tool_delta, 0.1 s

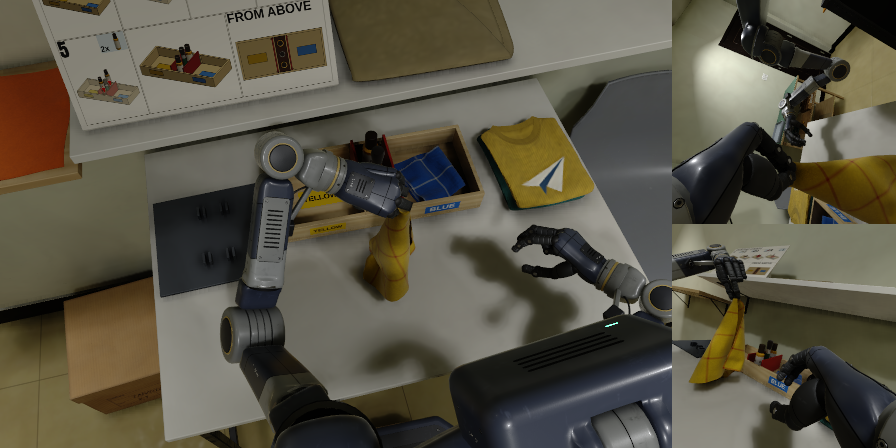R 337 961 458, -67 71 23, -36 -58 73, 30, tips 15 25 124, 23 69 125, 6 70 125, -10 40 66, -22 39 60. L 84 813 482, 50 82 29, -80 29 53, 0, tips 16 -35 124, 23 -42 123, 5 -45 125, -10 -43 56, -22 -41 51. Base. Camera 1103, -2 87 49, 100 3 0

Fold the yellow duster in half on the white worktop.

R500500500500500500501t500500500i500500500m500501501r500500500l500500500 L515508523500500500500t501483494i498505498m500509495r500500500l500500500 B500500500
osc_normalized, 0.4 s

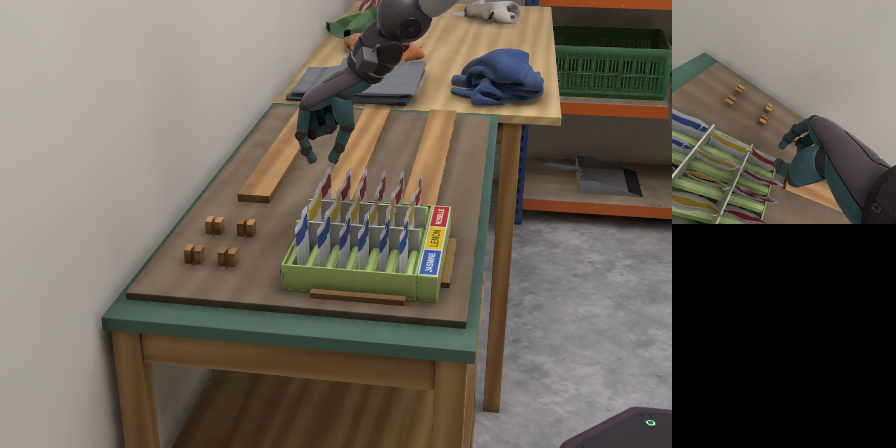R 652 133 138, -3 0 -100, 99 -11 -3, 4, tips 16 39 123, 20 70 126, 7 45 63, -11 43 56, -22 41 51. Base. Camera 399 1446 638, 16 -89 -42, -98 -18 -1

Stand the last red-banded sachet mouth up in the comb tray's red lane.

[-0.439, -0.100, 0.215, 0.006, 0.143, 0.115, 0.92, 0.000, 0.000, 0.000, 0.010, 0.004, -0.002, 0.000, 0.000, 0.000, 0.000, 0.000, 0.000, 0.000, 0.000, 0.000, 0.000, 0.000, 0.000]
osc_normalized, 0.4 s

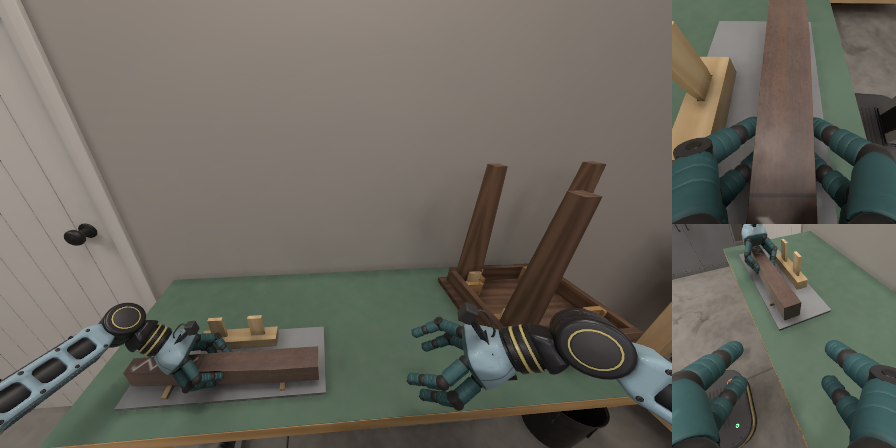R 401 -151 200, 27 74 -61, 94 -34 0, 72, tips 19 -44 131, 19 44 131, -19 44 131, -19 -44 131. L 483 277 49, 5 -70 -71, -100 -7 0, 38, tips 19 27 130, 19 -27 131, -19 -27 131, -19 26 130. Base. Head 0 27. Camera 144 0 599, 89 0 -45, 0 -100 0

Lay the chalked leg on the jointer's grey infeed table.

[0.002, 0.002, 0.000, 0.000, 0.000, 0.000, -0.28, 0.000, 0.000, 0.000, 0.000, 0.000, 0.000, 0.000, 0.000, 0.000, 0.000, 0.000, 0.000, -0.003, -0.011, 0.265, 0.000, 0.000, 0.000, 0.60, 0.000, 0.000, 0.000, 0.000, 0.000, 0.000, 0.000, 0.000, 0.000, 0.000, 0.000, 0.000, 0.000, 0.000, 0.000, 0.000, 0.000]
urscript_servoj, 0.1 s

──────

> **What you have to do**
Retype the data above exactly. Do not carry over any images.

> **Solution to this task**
tool_delta, 0.1 s

R 337 961 458, -67 71 23, -36 -58 73, 30, tips 15 25 124, 23 69 125, 6 70 125, -10 40 66, -22 39 60. L 84 813 482, 50 82 29, -80 29 53, 0, tips 16 -35 124, 23 -42 123, 5 -45 125, -10 -43 56, -22 -41 51. Base. Camera 1103, -2 87 49, 100 3 0

Fold the yellow duster in half on the white worktop.

R500500500500500500501t500500500i500500500m500501501r500500500l500500500 L515508523500500500500t501483494i498505498m500509495r500500500l500500500 B500500500
osc_normalized, 0.4 s

R 652 133 138, -3 0 -100, 99 -11 -3, 4, tips 16 39 123, 20 70 126, 7 45 63, -11 43 56, -22 41 51. Base. Camera 399 1446 638, 16 -89 -42, -98 -18 -1

Stand the last red-banded sachet mouth up in the comb tray's red lane.

[-0.439, -0.100, 0.215, 0.006, 0.143, 0.115, 0.92, 0.000, 0.000, 0.000, 0.010, 0.004, -0.002, 0.000, 0.000, 0.000, 0.000, 0.000, 0.000, 0.000, 0.000, 0.000, 0.000, 0.000, 0.000]
osc_normalized, 0.4 s

R 401 -151 200, 27 74 -61, 94 -34 0, 72, tips 19 -44 131, 19 44 131, -19 44 131, -19 -44 131. L 483 277 49, 5 -70 -71, -100 -7 0, 38, tips 19 27 130, 19 -27 131, -19 -27 131, -19 26 130. Base. Head 0 27. Camera 144 0 599, 89 0 -45, 0 -100 0

Lay the chalked leg on the jointer's grey infeed table.

[0.002, 0.002, 0.000, 0.000, 0.000, 0.000, -0.28, 0.000, 0.000, 0.000, 0.000, 0.000, 0.000, 0.000, 0.000, 0.000, 0.000, 0.000, 0.000, -0.003, -0.011, 0.265, 0.000, 0.000, 0.000, 0.60, 0.000, 0.000, 0.000, 0.000, 0.000, 0.000, 0.000, 0.000, 0.000, 0.000, 0.000, 0.000, 0.000, 0.000, 0.000, 0.000, 0.000]
urscript_servoj, 0.1 s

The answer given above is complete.